İranlı yazar Samed Behrengi’nin en ünlü eserleri arasında yer alan Küçük Kara Balık o kadar çok dile çevrilmiştir ki… Behrengi, çocuklara ve yetişkinlere denizlerin büyülü kapısını araladığında orada ne deniz kızları vardır ne de su perileri.
Deniz ve okyanuslardaki yaşamda karadakinden hiçte farklı değildir.
Kendi çevresinde gezinmekten sıkılmış bir kara balığın öyküsüdür… Eserde, Küçük Kara Balık, okyanusların derinliklerindeki yaşamı merak eder.

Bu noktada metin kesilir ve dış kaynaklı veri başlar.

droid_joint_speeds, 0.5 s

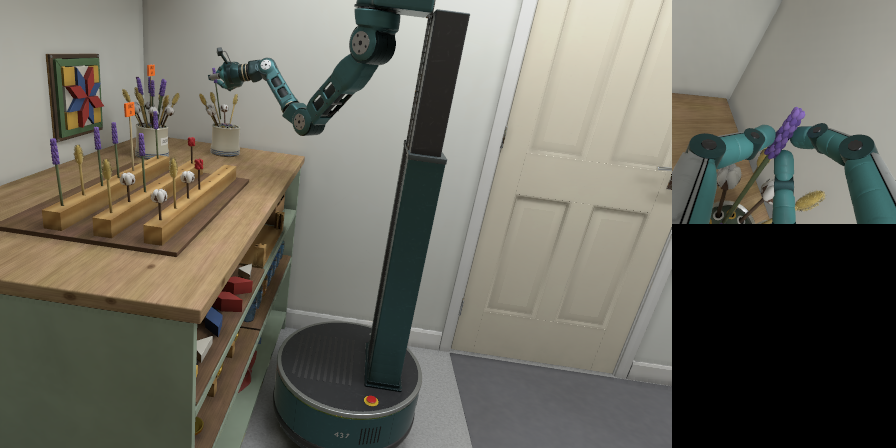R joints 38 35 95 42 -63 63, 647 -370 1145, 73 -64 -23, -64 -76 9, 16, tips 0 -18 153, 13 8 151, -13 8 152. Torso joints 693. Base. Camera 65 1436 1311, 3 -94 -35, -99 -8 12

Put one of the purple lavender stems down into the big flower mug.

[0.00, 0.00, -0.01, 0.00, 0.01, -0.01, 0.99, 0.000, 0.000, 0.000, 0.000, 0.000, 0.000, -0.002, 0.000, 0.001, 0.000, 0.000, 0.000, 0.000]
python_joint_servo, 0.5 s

Gidip görmek ister. Behrengi’nin köy köy dolaşarak öğretmenlik yaptığı zamanın bir başka yansıması olabilir.
Ya da çocukların bitmek bilmeyen o güzel meraklarının bir yansıması.
"Ben yaşamanın nasıl bir şey olduğunu öğrenmek istiyorum; durmadan aynı şeyleri yapmak, yaşlanana kadar başka bir şey yapmadan yaşamak olamaz; dünyada yaşamanın anlamı bundan daha fazla olmalı!" demiş…
''Bir gün uyandığımda sizin gibi yaşlanmış ve cahil kalmış olmaktansa, dünyayı keşfedip bilgin balık olmak istiyorum.'' Diyerek ayrılmış yuvasından…
Derenin döküldüğü yeri öğrenmek için atmış kulaçlarını suda.
Yüzmüş, yüzmüş…
Bu hikaye ırmaklarda, denizlerde ve okyanuslarda anlatılıp durmuş… O kadar anlatılmış ki.
Balıklar diyarındaki Küçük Kara Balık masalını bir yaşlı balık anlatıyor. Kitabın son satırlarında ise “…On bir bin dokuz yüz doksan dokuz küçük balık “İyi geceler” dileyerek yatmaya gitti. Büyükanne de uykuya daldı. Ama küçük bir kırmızı balık ne yaptı ne ettiyse de uyuyamadı. Sabaha kadar denizi düşündü hep…” sözleri yer alıyor.
Kitap dünyanın bir yansıması. Suyun parlaklığı tam olarak güzide bir ayna. Küçük Kara Balığa ne olduğunu bilmiyoruz. Yazar Behrengi bunu bize bırakıyor. Karanlık ve derin sularda minicik bir balığın başına gelebilecek iyi ve kötü şeyleri, bizim düşümüze bırakıyor.
Kara balık herhangi birimiz olabiliriz. Dünyayı merak edip keşfetmek için yola çıkan Kara Balık olabiliriz. Ya da uyuyan On bir bin dokuz yüz doksan dokuz küçük balıktan biri.